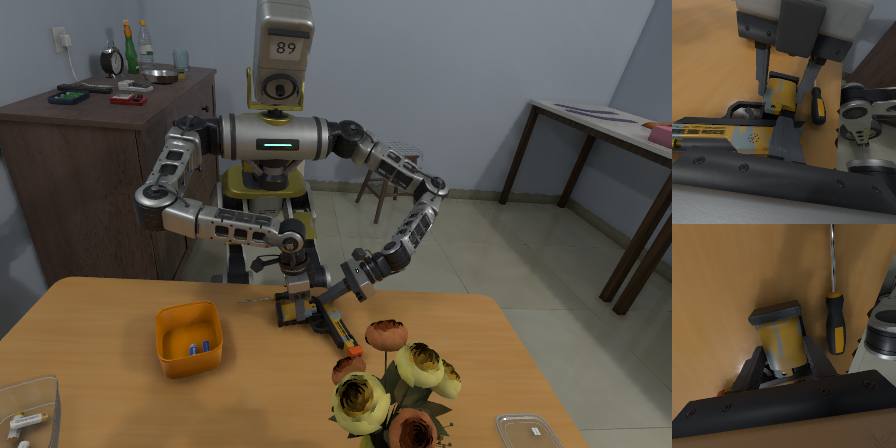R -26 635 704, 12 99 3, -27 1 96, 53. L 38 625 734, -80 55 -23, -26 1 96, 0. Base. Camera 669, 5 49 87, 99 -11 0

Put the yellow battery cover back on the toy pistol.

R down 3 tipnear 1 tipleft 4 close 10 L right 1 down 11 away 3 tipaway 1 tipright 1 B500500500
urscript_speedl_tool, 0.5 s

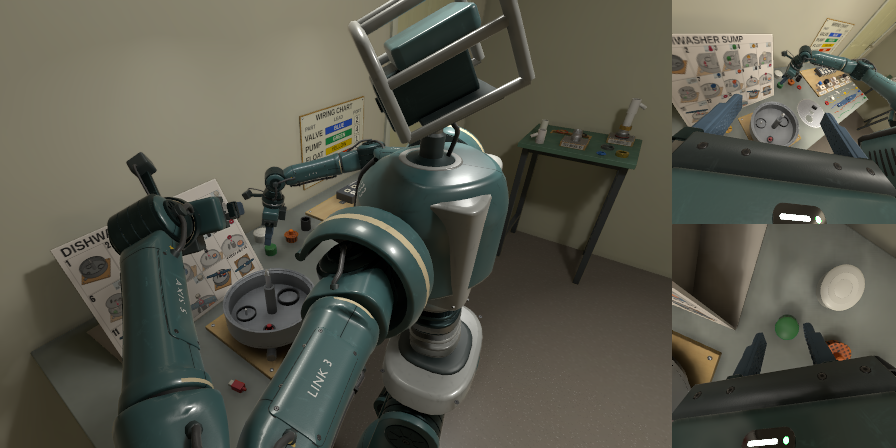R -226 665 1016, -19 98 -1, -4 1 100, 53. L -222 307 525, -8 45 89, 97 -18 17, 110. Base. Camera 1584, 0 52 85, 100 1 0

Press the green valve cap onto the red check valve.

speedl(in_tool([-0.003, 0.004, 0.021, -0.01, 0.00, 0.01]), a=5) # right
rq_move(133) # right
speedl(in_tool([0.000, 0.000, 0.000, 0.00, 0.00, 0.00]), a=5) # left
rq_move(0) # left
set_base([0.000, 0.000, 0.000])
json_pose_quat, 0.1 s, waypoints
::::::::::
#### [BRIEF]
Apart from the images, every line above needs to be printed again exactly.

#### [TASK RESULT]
R -26 635 704, 12 99 3, -27 1 96, 53. L 38 625 734, -80 55 -23, -26 1 96, 0. Base. Camera 669, 5 49 87, 99 -11 0

Put the yellow battery cover back on the toy pistol.

R down 3 tipnear 1 tipleft 4 close 10 L right 1 down 11 away 3 tipaway 1 tipright 1 B500500500
urscript_speedl_tool, 0.5 s

R -226 665 1016, -19 98 -1, -4 1 100, 53. L -222 307 525, -8 45 89, 97 -18 17, 110. Base. Camera 1584, 0 52 85, 100 1 0

Press the green valve cap onto the red check valve.

speedl(in_tool([-0.003, 0.004, 0.021, -0.01, 0.00, 0.01]), a=5) # right
rq_move(133) # right
speedl(in_tool([0.000, 0.000, 0.000, 0.00, 0.00, 0.00]), a=5) # left
rq_move(0) # left
set_base([0.000, 0.000, 0.000])
json_pose_quat, 0.1 s, waypoints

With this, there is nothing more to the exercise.